Carol Saade: Supporting workforce, managing capacity and connecting community top my list |

Carol Saade: Supporting workforce, managing capacity and connecting community top my list

Carol Saade
Breckenridge Town Council candidate
Carol Saade

Occupation: Public affairs consultant

Years in Summit County: 12 in Breckenridge

Family: Jarad Christianson and dogs, Deek and Minny

Civic involvement: Breckenridge Town Council member, Colorado Mountain College Mountain Scholars mentor, Mountain Dreamers co-founder and board president, High Country Conservation Center board member, Breckenridge Events Committee member, Breckenridge Social Equity Advisory Commission founding member, Breckenridge Open Space Advisory Commission member

I love my home of 12 years, Breckenridge, and I’m proud to currently serve on Breckenridge Town Council, lending my voice to the challenging ongoing conversations emerging from COVID and reassessing our balance. As the youngest council member, I bring the perspective of someone who has just hit their stride professionally and personally. I’m experiencing many of the same challenges other long-term residents face as we build a permanent and fulfilling life. At the same time, I’ve worked for a small, local public affairs firm over the past five years. This has given me a deep understanding of how to be an impactful leader in local government and how to leverage relationships with partner organizations and industry voices to shape policy and create positive change for our community.

I believe anything Town Council legislates should receive broad community input, be data-based, and be fairly and scrupulously enforceable and implementable. As a council member, my ability to listen and proactively seek guidance from those impacted by any policy serves me well in decision making. The diversity of voices in our community makes us stronger — from the business owner to the long-time local, to the part-time resident, to the immigrant worker, to the recent transplant.

The decisions of Town Council have a tremendous impact on the day-to-day lives of our residents. My guiding principles are our community-created Destination Management Plan goals and the larger vision: harmony of quality of life for residents and quality of place for visitors. This balance will always be my top priority. Here are some of my additional priorities:

Priority No. 1: Supporting our workforce residents and creating pathways for success

Here I draw from personal experience. I moved to this community in my mid-20s, patching together jobs from working at Clint’s to catering to the night shift at a hotel. I found a path forward to contribute to my community when I was able to purchase a home almost 10 years later in Gibson Heights, one of the town’s original workforce housing neighborhoods.

I believe in the town’s housing programs — Buy Downs, Housing Helps, building, public-private partnerships, land banking — and continuing our efforts by strategically planning ahead based on our housing needs.

By supporting our workforce with child care assistance and supporting the many partner organizations that provide community resources, we are helping to sustain our businesses and local economy. Supporting our immigrant population is encompassed in these efforts; they are the quiet workforce, essential to our economic prosperity.

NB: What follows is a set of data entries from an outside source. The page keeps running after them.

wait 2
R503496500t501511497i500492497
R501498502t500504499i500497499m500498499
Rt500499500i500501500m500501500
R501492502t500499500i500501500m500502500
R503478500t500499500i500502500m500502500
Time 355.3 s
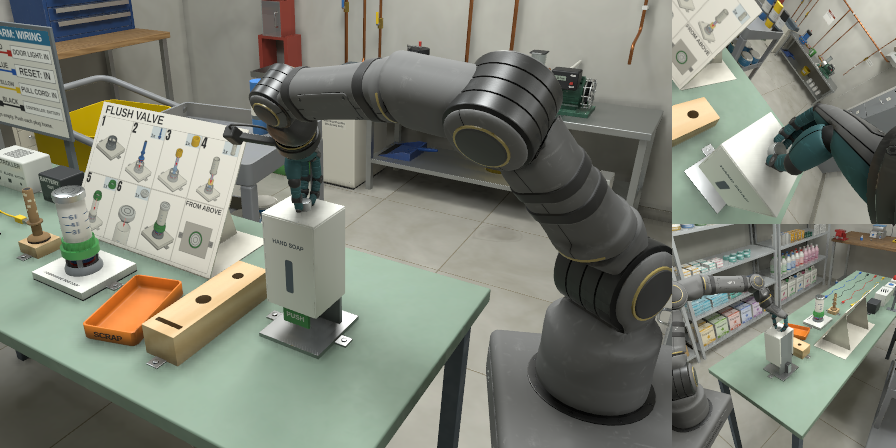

Human capital is our most needed and valued resource as nearly every entity (municipalities, nonprofits, small and big businesses) is lacking staff, leading to my next priority.

Priority No. 2: Managing our capacity for the future

In addition to putting strains on our resident population, the increasing number of visitors has outpaced our ability to support a strong workforce and is becoming an economic detriment. Our financial future resides in maintaining the high quality of the Breckenridge brand. With shortened business hours, understaffed businesses and a stressed workforce, our brand suffers. We need to put more emphasis on managing crowds and expectations, and reevaluating our direction.

Capacity issues encompass more than just visitor management. They’re reflected in our traffic congestion, our empty grocery store shelves and our crowded sidewalks. Capacity is clearly lacking with child care. There are close to 400 children on waitlists in the southern half of Summit County.

Priority No. 3: Building and reinforcing our community connections

Our sense of community has been built by the people who live here and they’re our greatest asset. COVID has made community connections difficult. By continuing to hold community gatherings and supporting partner organizations, I believe the town can play a conducive role for individuals forging community. There has been a shift in the composition of the community since the pandemic, and the town should work on welcoming and educating new community members while focusing on building opportunities for current residents.

Another goal of mine is to focus on the town’s communications and increasing participation. While government requires transparency, the systems can appear confusing. I believe we need to be more proactive with our communications and solicit greater community input.